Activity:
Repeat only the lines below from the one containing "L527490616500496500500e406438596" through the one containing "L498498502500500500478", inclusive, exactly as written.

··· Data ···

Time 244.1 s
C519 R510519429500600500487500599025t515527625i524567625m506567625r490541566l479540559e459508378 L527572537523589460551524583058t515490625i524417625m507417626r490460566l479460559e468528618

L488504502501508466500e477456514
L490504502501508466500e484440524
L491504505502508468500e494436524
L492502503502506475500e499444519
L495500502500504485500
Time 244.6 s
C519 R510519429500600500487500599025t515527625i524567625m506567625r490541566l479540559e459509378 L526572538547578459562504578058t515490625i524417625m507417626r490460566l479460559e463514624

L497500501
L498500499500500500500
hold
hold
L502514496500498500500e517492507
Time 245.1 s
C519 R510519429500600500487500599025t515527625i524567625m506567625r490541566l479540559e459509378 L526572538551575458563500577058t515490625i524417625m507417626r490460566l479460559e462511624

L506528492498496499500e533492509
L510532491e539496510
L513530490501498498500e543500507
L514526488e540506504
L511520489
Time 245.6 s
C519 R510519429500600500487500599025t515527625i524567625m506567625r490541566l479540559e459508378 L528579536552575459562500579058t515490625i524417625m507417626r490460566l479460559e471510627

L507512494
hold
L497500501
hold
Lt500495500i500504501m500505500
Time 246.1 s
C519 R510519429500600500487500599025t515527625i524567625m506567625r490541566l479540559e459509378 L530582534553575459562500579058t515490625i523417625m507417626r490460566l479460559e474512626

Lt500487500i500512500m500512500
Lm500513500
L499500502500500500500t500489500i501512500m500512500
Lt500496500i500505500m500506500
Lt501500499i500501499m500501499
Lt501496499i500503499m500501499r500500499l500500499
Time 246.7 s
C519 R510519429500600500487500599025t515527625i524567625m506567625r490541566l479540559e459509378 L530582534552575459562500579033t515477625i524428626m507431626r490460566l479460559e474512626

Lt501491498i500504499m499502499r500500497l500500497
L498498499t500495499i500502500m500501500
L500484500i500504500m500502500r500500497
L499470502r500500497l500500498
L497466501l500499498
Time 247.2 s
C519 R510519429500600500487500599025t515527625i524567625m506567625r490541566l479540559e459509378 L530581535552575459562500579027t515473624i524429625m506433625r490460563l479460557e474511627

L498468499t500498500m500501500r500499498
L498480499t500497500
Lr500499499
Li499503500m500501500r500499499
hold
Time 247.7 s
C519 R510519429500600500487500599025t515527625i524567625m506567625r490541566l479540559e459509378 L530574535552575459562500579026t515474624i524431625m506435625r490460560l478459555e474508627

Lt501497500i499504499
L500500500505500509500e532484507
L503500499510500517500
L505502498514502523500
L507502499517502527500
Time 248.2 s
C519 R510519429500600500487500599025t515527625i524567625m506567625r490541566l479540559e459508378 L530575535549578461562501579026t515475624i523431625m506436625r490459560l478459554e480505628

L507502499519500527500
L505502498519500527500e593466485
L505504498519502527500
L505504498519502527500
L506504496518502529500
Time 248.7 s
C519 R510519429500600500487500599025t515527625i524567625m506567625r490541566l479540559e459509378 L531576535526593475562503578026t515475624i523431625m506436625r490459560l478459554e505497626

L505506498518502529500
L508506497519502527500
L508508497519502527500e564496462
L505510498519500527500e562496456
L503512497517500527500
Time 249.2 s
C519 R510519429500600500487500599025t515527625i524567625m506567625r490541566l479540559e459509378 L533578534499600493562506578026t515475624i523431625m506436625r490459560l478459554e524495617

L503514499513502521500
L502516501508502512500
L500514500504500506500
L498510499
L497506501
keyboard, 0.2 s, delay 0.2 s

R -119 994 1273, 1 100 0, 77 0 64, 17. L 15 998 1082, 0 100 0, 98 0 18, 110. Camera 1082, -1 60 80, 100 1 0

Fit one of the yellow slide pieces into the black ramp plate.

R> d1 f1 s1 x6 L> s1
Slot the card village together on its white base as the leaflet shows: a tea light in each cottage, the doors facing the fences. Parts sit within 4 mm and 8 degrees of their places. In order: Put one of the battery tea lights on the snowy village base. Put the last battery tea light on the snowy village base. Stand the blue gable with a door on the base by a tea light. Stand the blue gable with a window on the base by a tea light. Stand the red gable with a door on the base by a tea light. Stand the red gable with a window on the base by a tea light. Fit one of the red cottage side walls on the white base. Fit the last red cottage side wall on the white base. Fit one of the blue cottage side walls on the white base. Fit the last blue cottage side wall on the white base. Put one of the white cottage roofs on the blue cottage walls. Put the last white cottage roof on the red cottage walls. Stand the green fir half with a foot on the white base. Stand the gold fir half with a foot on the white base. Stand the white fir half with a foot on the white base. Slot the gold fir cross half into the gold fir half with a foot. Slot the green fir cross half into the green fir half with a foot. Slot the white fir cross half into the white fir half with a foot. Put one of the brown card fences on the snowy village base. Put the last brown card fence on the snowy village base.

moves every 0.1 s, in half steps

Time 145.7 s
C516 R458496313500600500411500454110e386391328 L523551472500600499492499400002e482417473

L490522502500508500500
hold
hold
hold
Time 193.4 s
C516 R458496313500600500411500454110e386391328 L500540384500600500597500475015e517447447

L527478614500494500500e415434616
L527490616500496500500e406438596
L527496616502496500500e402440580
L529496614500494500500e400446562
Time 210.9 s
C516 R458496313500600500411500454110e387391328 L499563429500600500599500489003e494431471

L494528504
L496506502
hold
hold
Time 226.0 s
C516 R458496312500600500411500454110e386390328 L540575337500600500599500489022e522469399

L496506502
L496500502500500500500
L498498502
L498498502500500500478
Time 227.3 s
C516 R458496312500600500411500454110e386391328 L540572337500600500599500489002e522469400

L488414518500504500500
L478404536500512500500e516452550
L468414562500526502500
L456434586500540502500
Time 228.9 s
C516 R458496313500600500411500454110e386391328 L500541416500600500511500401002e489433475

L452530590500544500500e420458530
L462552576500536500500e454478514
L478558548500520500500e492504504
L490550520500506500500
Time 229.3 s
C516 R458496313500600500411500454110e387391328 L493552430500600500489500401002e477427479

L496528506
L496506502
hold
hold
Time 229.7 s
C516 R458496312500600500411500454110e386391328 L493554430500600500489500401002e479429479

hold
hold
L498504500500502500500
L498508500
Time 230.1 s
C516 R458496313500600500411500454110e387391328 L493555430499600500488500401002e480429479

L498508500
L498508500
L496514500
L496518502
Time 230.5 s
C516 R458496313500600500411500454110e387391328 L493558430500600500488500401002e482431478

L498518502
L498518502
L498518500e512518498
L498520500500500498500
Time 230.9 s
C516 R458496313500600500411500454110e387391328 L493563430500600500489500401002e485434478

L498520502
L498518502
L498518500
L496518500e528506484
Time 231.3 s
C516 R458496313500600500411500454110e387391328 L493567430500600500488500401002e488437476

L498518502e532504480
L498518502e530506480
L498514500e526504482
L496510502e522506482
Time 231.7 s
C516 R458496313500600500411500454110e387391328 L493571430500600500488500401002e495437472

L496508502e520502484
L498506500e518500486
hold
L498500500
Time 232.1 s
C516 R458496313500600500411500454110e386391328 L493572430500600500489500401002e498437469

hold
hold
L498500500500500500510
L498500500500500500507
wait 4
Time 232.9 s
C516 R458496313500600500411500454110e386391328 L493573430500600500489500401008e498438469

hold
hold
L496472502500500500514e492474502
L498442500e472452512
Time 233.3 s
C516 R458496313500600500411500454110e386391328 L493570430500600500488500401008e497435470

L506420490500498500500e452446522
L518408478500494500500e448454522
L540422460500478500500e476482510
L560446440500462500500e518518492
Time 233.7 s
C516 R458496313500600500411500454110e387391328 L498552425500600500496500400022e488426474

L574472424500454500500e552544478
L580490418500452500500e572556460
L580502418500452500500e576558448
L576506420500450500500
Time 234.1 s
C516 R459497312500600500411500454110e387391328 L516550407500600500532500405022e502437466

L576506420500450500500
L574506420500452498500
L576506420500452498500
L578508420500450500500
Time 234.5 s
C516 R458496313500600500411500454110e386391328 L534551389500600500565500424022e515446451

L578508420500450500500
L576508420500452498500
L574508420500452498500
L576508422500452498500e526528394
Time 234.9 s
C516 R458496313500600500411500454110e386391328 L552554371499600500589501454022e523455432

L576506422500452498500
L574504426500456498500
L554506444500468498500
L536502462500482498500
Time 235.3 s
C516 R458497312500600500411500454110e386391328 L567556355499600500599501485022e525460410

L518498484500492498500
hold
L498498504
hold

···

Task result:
L527490616500496500500e406438596
L527496616502496500500e402440580
L529496614500494500500e400446562
Time 210.9 s
C516 R458496313500600500411500454110e387391328 L499563429500600500599500489003e494431471

L494528504
L496506502
hold
hold
Time 226.0 s
C516 R458496312500600500411500454110e386390328 L540575337500600500599500489022e522469399

L496506502
L496500502500500500500
L498498502
L498498502500500500478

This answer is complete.